Harry Howells Horton
As the reality of the Unwanted Rematch sinks in, it is tempting for those who style themselves liberals to put everything else on the back burner, in order to march to battle against the Mango Mussolini. After all, we must save the US from the howling gales of fascism once again, all other priorities be damned (for now).
But as obvious as this seems, our fight is not actually with Trump himself, or even with Trumpists in general. As mentioned in an earlier post, it is a mistake to view supporters of the former President as cultists, a popular liberal trope. Rather, we’re talking about a much deeper issue, one of identity formation and community maintenance through dualistic antagonism. We are in a situation where tens of millions of Americans now view reality completely through the lens of conflict only, with all aspects of life (political, economic, cultural, moral) slotted into that framework.
Now, conflict with ‘out-groups’ is an ancient and powerful way to form identity and solidify community bonds. Our social primate and tribal heritages have baked small-scale insularity and suspicion of outsiders into our brains and DNA. It is the easy, natural, short-cut way to be a human being existing in a group.
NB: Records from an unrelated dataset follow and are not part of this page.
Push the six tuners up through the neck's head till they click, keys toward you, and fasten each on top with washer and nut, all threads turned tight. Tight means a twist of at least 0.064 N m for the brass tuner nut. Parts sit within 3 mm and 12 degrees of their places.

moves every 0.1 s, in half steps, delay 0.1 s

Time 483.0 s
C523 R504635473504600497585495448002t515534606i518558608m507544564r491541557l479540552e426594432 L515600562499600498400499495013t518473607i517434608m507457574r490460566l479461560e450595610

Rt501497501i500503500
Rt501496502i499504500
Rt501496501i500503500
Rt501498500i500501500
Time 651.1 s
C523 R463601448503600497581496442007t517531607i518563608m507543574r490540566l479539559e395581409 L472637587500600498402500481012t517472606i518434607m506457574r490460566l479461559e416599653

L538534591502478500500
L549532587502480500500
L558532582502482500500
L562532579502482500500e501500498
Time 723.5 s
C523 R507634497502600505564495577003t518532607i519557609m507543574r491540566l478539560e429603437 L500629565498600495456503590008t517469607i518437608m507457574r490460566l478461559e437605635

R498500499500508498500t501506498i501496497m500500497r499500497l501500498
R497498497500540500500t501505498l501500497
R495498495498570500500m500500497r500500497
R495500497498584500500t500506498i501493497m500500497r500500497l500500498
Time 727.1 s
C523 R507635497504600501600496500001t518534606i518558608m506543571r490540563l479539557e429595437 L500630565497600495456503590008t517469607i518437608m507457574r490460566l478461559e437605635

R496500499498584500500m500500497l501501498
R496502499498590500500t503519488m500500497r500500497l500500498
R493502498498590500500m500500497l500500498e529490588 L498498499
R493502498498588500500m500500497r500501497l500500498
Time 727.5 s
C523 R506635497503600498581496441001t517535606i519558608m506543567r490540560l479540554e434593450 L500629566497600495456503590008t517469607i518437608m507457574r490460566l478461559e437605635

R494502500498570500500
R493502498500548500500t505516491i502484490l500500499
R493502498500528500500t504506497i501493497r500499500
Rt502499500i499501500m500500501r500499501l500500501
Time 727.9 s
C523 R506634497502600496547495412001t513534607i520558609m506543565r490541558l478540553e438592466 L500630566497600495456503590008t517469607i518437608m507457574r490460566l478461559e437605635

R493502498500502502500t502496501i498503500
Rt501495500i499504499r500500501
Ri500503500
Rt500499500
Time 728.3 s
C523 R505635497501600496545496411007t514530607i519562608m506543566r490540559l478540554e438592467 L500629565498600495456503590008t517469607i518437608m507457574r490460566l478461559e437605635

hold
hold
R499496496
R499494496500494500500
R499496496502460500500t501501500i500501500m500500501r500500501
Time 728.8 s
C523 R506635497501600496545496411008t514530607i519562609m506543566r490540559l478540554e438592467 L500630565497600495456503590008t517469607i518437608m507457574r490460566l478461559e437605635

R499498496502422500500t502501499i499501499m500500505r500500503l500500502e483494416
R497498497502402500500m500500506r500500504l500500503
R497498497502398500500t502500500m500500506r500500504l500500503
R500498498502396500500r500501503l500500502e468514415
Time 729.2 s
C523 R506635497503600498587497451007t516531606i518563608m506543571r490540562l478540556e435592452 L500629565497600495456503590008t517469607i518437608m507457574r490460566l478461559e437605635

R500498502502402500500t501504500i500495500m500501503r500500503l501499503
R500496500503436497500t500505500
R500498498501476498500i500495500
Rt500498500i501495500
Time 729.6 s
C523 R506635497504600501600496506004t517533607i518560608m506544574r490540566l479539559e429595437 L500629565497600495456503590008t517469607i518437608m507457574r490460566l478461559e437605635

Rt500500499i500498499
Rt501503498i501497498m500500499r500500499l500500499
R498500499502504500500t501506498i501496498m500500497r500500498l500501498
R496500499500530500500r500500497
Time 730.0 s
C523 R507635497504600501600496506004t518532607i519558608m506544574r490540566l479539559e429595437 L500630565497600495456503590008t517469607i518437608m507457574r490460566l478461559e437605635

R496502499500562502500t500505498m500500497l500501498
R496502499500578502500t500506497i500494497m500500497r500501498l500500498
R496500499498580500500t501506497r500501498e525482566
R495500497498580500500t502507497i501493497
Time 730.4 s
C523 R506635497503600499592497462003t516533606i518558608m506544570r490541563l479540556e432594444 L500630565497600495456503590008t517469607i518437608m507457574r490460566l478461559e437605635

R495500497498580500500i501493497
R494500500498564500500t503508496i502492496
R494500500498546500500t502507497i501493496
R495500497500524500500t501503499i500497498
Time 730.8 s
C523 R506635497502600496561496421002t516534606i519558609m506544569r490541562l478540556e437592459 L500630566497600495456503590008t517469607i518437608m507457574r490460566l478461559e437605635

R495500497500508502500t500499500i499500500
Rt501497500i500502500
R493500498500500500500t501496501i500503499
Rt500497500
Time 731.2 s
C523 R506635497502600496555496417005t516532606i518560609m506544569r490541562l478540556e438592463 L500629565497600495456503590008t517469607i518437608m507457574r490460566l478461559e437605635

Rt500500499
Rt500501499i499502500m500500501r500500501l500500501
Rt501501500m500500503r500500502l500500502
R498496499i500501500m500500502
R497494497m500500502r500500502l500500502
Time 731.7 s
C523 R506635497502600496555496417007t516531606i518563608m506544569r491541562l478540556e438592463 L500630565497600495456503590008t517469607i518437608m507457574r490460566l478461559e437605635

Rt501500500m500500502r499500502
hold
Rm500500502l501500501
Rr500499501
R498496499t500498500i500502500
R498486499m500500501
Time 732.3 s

But like many things (sugar, fat, substantial leisure-time), what was once functional in low-density, forager-hunter settings becomes toxic in modern civilization. In giant industrial nation-states, where people are intimately linked in sprawling, far-flung economic relationships with strangers by design and necessity, our primordial distrust of others can easily become unmoored from practical utility, and then leveraged by the powerful to their own benefit. Liberalism has been dragged into this conflict motif, with the resulting weirdness of an intolerance for those not seen as tolerant as you are.
As capitalism has fractured American society, polarization has reconstituted community into quasi-real, mostly virtual formats, where people intensely engage their new enemies in largely symbolic arenas (social media, elections, strategic protests and counter-protests at select, high-profile events). We are living in this bizarre kabuki playing field of national culture, where we let polarization and conflict drive and filter everything that happens: wars, inflation, politics, education, immigration, bathroom signs. How can we combat this drift towards antagonistic dualism? What is driving it?
Alone
The average household size in the United States is now 2.5. Around 30% of households are just single individuals. Typical job turnover rate is roughly four years. While most Americans still live relatively near to where they grew up, around 2.5% of the population moves out of state each year. The average person moves 12 times in their lifetime, and the mover rate is 9% a year.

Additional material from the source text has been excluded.